Radishes with Butter & Salt

Everyone has a favorite dinner party moment. Me? I have to confess that my favorite moment comes at the end: when the food's been served, the wine bottles are empty and I collapse on the couch with an extraordinary sense of accomplishment, satisfaction and relief.

For Craig, it's the opposite: he loves the moment at the beginning, when people arrive, the wine gets poured and we sit around chatting until the first course begins. I can't wait to serve the first course but Craig often tut-tuts me for rushing the pre-dinner portion. Which is why, last week, I put out a big bowl of radishes.

Breakfast radishes, which appear in springtime, have a lovely candy cane color palette and, if you clean them well, make for a striking presentation when you put them out in a big white bowl. (Though I did discover, once you cut them away from their leaves they start to wimpify a little; I'd prep them close to the time your guests arrive.)

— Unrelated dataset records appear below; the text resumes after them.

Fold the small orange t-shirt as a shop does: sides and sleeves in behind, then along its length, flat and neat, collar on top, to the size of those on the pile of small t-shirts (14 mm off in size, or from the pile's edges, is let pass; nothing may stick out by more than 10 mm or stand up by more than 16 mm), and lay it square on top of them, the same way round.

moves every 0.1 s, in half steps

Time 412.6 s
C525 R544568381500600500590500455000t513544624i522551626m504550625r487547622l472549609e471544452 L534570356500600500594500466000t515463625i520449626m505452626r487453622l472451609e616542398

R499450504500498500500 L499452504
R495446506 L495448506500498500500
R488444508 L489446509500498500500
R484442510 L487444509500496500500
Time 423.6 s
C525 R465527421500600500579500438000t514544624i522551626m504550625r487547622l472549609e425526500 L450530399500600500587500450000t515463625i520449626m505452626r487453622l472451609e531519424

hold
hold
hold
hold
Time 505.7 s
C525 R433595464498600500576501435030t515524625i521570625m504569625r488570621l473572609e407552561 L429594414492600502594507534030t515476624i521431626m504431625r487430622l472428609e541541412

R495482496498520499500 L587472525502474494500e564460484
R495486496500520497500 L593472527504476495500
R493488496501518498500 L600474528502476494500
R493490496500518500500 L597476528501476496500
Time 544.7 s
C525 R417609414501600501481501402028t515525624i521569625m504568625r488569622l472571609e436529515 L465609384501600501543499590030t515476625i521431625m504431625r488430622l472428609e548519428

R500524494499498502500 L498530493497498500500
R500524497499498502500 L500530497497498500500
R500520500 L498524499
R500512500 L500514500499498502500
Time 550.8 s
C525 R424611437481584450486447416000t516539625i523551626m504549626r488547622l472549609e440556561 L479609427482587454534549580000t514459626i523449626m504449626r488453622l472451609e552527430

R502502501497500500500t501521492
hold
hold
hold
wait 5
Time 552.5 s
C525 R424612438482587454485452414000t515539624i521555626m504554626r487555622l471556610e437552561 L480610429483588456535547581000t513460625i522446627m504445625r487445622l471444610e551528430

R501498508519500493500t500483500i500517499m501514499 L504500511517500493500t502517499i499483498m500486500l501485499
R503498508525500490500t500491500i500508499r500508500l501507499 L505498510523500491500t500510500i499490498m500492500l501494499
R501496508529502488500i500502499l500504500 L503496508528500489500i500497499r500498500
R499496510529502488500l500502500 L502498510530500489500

The key, though, is what you serve with them. My suggestion is to do as the French do and serve them with softened butter and salt:

radishes2

The butter acts as a fatty foil to the bracing heat of the raw radish; and the salt conducts electricity on your tongue. I put out two kinds of salt: coarse gray salt (that I bought at Murray's cheese) and salt that Craig once bought me for Christmas in Bellingham, Washington. I always called it my "Bellingham salt" and Craig called it that too, as if this was the salt of his homeland, a salt that he cherished. Only this time I read the bag and saw that the salt comes from Portugal. Nice try, Craig!

Now some well-intentioned naysayers on Twitter (do you follow me on Twitter? You should. I update constantly.) questioned this radish-butter-salt thing and said that they really didn't get it. And I get that. It is a little weird. But it's something to do with radishes.

And the point is, when the guests came? We popped open the wine, sat on the couch and noshed on radishes, butter and salt until Craig gave the go-ahead and I could finally (thankfully) serve the first course. If it weren't for those radishes, the space between Craig's pre-dinner ritual and my post-dinner ritual would've felt like an eternity.